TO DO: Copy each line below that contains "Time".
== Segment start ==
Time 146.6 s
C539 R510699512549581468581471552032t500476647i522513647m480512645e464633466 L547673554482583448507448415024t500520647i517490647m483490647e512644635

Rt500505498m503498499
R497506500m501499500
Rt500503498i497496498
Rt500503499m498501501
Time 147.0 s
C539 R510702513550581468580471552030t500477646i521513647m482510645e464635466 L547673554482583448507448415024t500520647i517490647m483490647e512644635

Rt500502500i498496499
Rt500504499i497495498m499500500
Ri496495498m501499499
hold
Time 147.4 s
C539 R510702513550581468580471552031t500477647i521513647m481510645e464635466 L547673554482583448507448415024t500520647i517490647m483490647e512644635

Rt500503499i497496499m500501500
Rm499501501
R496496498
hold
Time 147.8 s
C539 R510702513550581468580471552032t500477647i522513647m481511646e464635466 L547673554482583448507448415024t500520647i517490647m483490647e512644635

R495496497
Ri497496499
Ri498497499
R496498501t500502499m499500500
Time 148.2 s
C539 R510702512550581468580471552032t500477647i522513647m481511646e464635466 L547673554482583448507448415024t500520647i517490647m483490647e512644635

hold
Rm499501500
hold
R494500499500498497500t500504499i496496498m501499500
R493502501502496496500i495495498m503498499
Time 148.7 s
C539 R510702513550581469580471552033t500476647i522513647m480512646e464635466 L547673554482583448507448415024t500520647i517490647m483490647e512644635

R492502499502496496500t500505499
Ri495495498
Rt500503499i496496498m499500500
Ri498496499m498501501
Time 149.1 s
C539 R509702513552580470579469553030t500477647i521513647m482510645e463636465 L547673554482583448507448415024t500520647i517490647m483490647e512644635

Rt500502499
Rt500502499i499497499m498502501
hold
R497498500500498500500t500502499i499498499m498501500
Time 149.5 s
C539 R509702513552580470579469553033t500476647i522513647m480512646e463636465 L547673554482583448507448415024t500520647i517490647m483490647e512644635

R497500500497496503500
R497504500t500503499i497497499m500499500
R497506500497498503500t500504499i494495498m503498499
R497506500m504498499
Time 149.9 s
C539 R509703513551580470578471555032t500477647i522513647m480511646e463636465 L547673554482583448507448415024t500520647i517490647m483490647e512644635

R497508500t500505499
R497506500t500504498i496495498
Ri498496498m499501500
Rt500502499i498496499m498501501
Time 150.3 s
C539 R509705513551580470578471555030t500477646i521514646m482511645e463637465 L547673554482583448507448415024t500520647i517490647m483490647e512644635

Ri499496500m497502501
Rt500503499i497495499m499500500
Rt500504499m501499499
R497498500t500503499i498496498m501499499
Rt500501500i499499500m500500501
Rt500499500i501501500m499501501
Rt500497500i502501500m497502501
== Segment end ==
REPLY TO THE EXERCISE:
Time 146.6 s
Time 147.0 s
Time 147.4 s
Time 147.8 s
Time 148.2 s
Time 148.7 s
Time 149.1 s
Time 149.5 s
Time 149.9 s
Time 150.3 s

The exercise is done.